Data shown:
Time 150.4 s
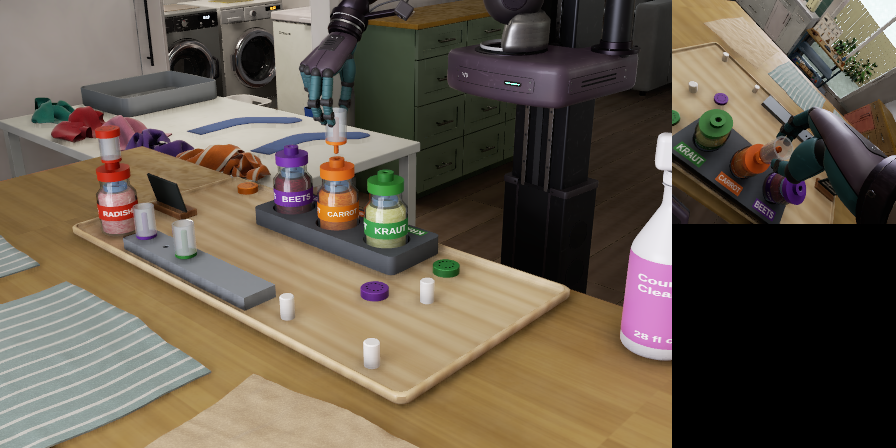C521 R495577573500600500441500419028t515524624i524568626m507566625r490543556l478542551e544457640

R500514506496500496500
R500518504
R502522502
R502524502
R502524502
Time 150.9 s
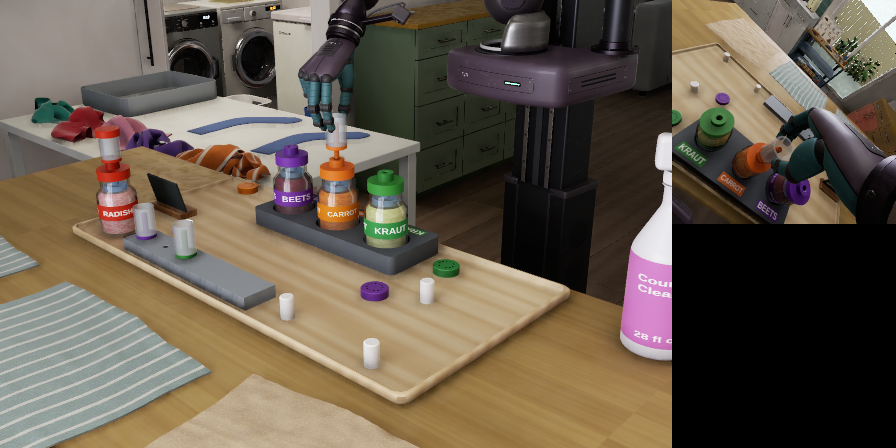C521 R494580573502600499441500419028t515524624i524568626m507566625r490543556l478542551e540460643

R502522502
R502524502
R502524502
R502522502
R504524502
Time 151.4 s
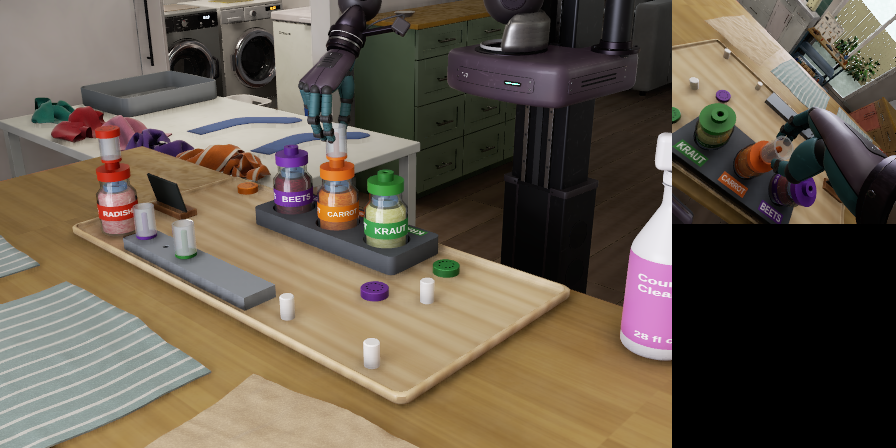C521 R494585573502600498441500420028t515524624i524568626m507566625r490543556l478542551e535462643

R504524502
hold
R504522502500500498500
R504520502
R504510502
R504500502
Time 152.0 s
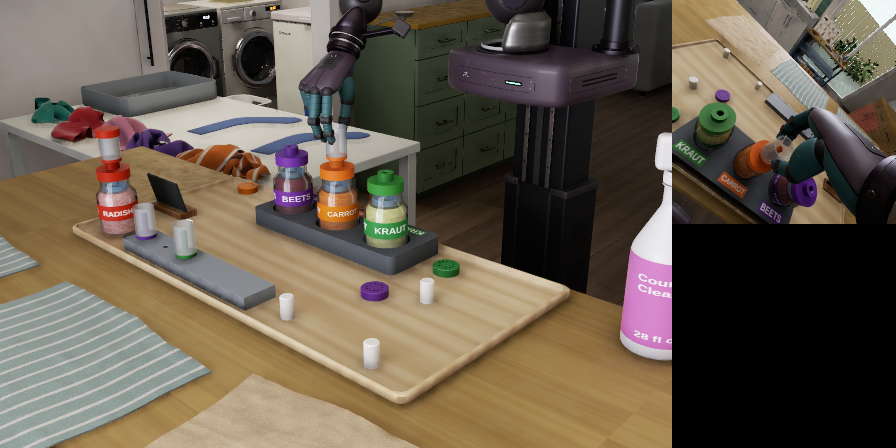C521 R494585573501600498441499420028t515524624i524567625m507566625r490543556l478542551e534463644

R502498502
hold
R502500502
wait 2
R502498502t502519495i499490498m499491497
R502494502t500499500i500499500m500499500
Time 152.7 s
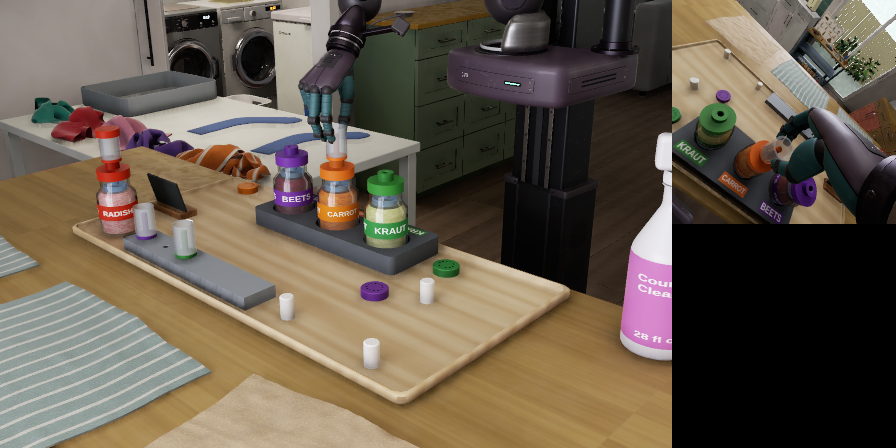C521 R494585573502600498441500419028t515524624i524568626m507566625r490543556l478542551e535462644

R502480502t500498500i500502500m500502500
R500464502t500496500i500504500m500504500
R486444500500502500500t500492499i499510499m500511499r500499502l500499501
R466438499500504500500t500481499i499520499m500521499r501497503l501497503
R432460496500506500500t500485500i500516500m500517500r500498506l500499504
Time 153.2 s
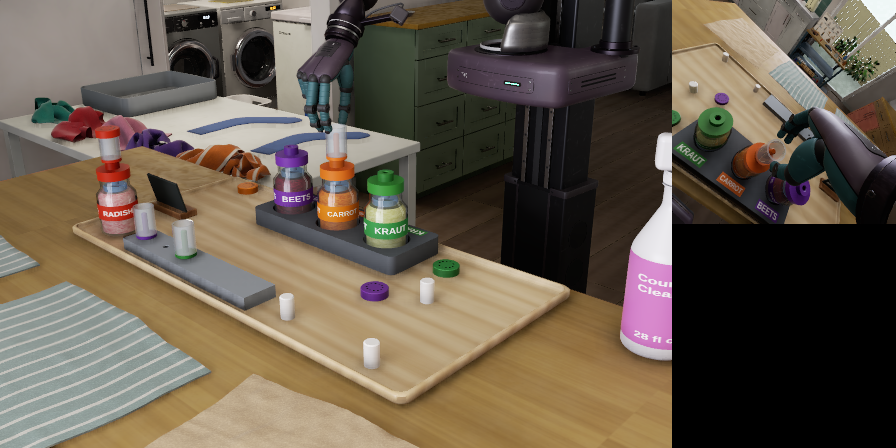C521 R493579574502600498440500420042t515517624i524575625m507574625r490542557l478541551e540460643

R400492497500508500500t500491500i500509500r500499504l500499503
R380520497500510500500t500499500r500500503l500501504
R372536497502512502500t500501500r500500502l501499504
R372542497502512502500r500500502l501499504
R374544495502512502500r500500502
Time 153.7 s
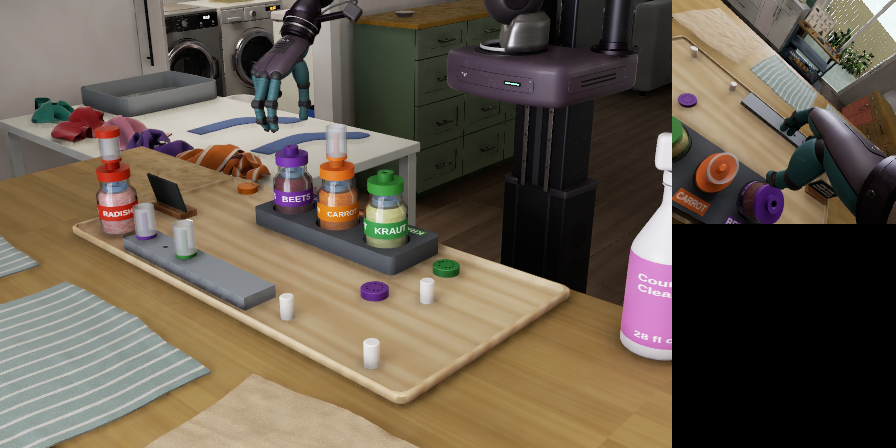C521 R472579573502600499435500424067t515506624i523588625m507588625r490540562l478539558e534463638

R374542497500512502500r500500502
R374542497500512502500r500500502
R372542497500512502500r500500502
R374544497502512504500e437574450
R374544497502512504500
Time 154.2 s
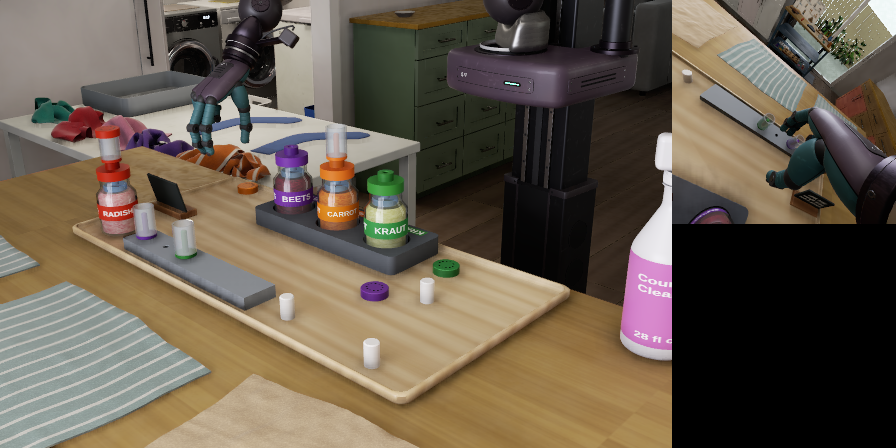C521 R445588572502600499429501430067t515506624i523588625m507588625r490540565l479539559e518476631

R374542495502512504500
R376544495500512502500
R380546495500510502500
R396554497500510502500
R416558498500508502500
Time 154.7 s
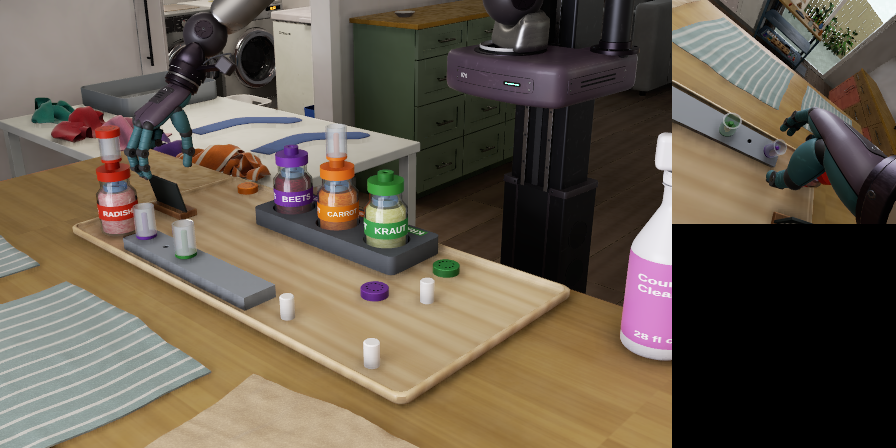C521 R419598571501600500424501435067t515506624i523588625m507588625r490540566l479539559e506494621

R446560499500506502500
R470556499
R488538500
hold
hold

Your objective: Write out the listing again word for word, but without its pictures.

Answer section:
Time 150.4 s
C521 R495577573500600500441500419028t515524624i524568626m507566625r490543556l478542551e544457640

R500514506496500496500
R500518504
R502522502
R502524502
R502524502
Time 150.9 s
C521 R494580573502600499441500419028t515524624i524568626m507566625r490543556l478542551e540460643

R502522502
R502524502
R502524502
R502522502
R504524502
Time 151.4 s
C521 R494585573502600498441500420028t515524624i524568626m507566625r490543556l478542551e535462643

R504524502
hold
R504522502500500498500
R504520502
R504510502
R504500502
Time 152.0 s
C521 R494585573501600498441499420028t515524624i524567625m507566625r490543556l478542551e534463644

R502498502
hold
R502500502
wait 2
R502498502t502519495i499490498m499491497
R502494502t500499500i500499500m500499500
Time 152.7 s
C521 R494585573502600498441500419028t515524624i524568626m507566625r490543556l478542551e535462644

R502480502t500498500i500502500m500502500
R500464502t500496500i500504500m500504500
R486444500500502500500t500492499i499510499m500511499r500499502l500499501
R466438499500504500500t500481499i499520499m500521499r501497503l501497503
R432460496500506500500t500485500i500516500m500517500r500498506l500499504
Time 153.2 s
C521 R493579574502600498440500420042t515517624i524575625m507574625r490542557l478541551e540460643

R400492497500508500500t500491500i500509500r500499504l500499503
R380520497500510500500t500499500r500500503l500501504
R372536497502512502500t500501500r500500502l501499504
R372542497502512502500r500500502l501499504
R374544495502512502500r500500502
Time 153.7 s
C521 R472579573502600499435500424067t515506624i523588625m507588625r490540562l478539558e534463638

R374542497500512502500r500500502
R374542497500512502500r500500502
R372542497500512502500r500500502
R374544497502512504500e437574450
R374544497502512504500
Time 154.2 s
C521 R445588572502600499429501430067t515506624i523588625m507588625r490540565l479539559e518476631

R374542495502512504500
R376544495500512502500
R380546495500510502500
R396554497500510502500
R416558498500508502500
Time 154.7 s
C521 R419598571501600500424501435067t515506624i523588625m507588625r490540566l479539559e506494621

R446560499500506502500
R470556499
R488538500
hold
hold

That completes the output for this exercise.